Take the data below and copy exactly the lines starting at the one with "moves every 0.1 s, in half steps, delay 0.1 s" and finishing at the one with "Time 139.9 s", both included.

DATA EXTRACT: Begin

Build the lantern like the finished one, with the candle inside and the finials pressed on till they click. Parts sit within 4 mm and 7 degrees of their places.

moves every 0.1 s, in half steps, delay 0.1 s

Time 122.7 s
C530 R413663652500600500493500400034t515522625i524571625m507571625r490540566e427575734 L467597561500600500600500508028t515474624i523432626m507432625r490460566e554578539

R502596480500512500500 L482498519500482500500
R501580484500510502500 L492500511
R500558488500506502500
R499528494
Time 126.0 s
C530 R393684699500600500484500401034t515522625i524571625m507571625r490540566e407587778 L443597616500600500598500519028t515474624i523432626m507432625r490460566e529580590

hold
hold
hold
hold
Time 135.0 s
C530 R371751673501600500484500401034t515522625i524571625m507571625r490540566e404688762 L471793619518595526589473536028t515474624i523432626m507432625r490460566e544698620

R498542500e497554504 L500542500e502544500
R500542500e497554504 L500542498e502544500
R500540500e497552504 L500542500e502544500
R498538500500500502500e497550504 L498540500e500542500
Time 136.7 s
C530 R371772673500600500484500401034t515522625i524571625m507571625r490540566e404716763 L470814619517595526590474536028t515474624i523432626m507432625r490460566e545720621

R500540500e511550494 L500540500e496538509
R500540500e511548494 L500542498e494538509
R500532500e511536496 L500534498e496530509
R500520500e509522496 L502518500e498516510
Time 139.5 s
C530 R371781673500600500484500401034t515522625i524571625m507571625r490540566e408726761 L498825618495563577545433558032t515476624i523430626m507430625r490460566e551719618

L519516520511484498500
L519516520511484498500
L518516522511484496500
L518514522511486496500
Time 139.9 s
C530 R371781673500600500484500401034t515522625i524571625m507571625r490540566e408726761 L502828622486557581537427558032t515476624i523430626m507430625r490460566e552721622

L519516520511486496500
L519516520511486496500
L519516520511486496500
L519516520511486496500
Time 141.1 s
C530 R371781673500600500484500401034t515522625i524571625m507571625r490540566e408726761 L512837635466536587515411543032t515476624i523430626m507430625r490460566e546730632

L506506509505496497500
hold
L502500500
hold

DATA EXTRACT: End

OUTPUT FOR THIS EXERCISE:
moves every 0.1 s, in half steps, delay 0.1 s

Time 122.7 s
C530 R413663652500600500493500400034t515522625i524571625m507571625r490540566e427575734 L467597561500600500600500508028t515474624i523432626m507432625r490460566e554578539

R502596480500512500500 L482498519500482500500
R501580484500510502500 L492500511
R500558488500506502500
R499528494
Time 126.0 s
C530 R393684699500600500484500401034t515522625i524571625m507571625r490540566e407587778 L443597616500600500598500519028t515474624i523432626m507432625r490460566e529580590

hold
hold
hold
hold
Time 135.0 s
C530 R371751673501600500484500401034t515522625i524571625m507571625r490540566e404688762 L471793619518595526589473536028t515474624i523432626m507432625r490460566e544698620

R498542500e497554504 L500542500e502544500
R500542500e497554504 L500542498e502544500
R500540500e497552504 L500542500e502544500
R498538500500500502500e497550504 L498540500e500542500
Time 136.7 s
C530 R371772673500600500484500401034t515522625i524571625m507571625r490540566e404716763 L470814619517595526590474536028t515474624i523432626m507432625r490460566e545720621

R500540500e511550494 L500540500e496538509
R500540500e511548494 L500542498e494538509
R500532500e511536496 L500534498e496530509
R500520500e509522496 L502518500e498516510
Time 139.5 s
C530 R371781673500600500484500401034t515522625i524571625m507571625r490540566e408726761 L498825618495563577545433558032t515476624i523430626m507430625r490460566e551719618

L519516520511484498500
L519516520511484498500
L518516522511484496500
L518514522511486496500
Time 139.9 s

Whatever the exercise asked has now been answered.